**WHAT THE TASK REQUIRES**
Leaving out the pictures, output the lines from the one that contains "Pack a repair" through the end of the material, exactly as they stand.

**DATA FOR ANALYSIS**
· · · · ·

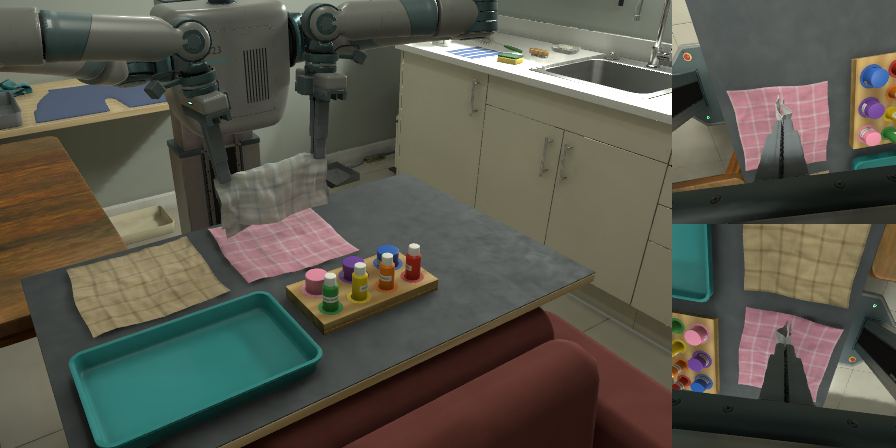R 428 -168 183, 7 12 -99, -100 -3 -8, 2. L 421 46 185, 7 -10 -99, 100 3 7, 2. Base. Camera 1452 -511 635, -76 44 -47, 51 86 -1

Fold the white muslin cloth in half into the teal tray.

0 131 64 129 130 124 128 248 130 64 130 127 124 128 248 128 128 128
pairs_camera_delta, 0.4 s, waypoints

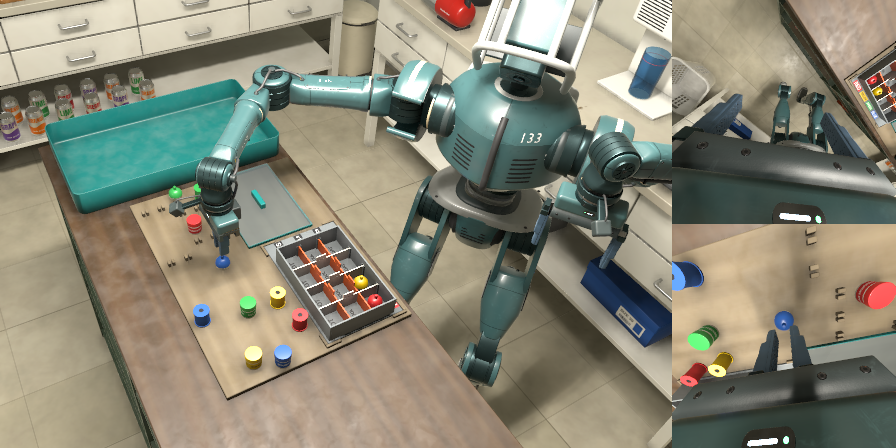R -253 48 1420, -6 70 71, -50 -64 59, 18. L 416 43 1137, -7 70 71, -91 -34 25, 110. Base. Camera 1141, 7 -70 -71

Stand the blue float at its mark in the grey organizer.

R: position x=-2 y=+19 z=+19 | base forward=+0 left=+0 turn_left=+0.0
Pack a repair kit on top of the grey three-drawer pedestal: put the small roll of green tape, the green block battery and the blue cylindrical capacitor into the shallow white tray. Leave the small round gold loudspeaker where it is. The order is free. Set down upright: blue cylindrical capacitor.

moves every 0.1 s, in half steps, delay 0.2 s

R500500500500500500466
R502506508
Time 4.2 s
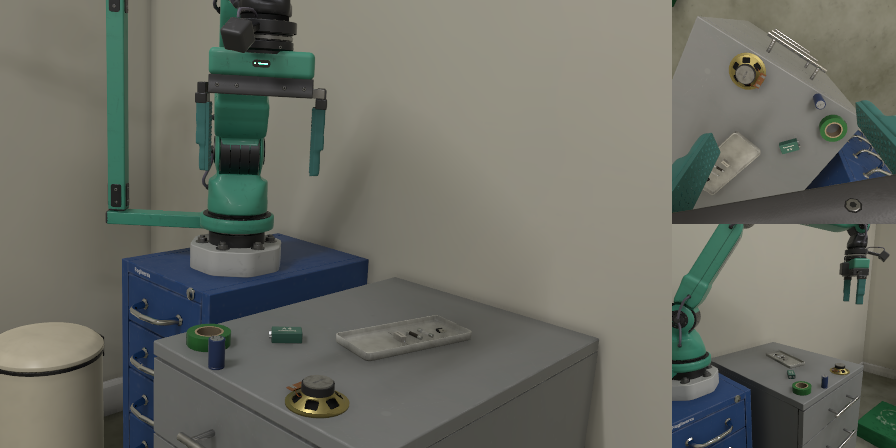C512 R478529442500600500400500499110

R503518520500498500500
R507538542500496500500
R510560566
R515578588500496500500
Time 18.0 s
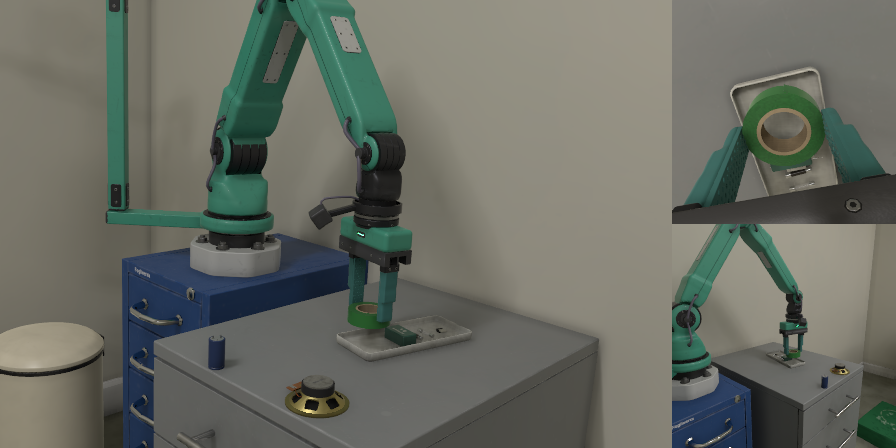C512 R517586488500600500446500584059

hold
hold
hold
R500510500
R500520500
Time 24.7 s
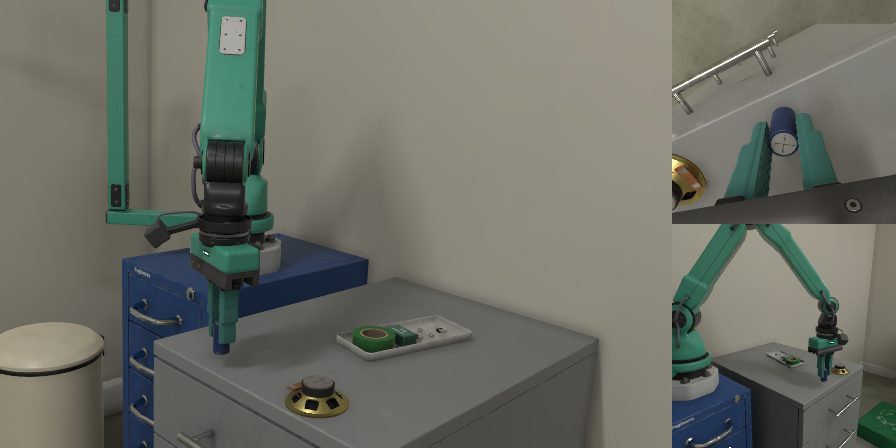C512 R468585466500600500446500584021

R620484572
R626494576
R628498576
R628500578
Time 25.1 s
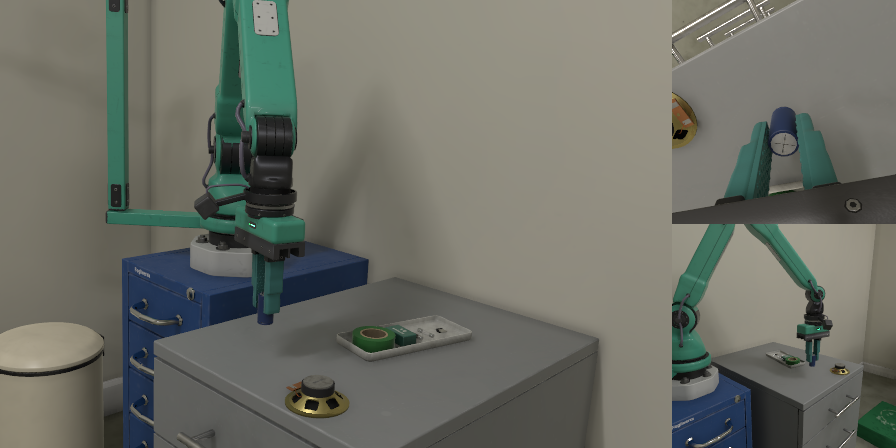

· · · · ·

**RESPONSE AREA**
Pack a repair kit on top of the grey three-drawer pedestal: put the small roll of green tape, the green block battery and the blue cylindrical capacitor into the shallow white tray. Leave the small round gold loudspeaker where it is. The order is free. Set down upright: blue cylindrical capacitor.

moves every 0.1 s, in half steps, delay 0.2 s

R500500500500500500466
R502506508
Time 4.2 s
C512 R478529442500600500400500499110

R503518520500498500500
R507538542500496500500
R510560566
R515578588500496500500
Time 18.0 s
C512 R517586488500600500446500584059

hold
hold
hold
R500510500
R500520500
Time 24.7 s
C512 R468585466500600500446500584021

R620484572
R626494576
R628498576
R628500578
Time 25.1 s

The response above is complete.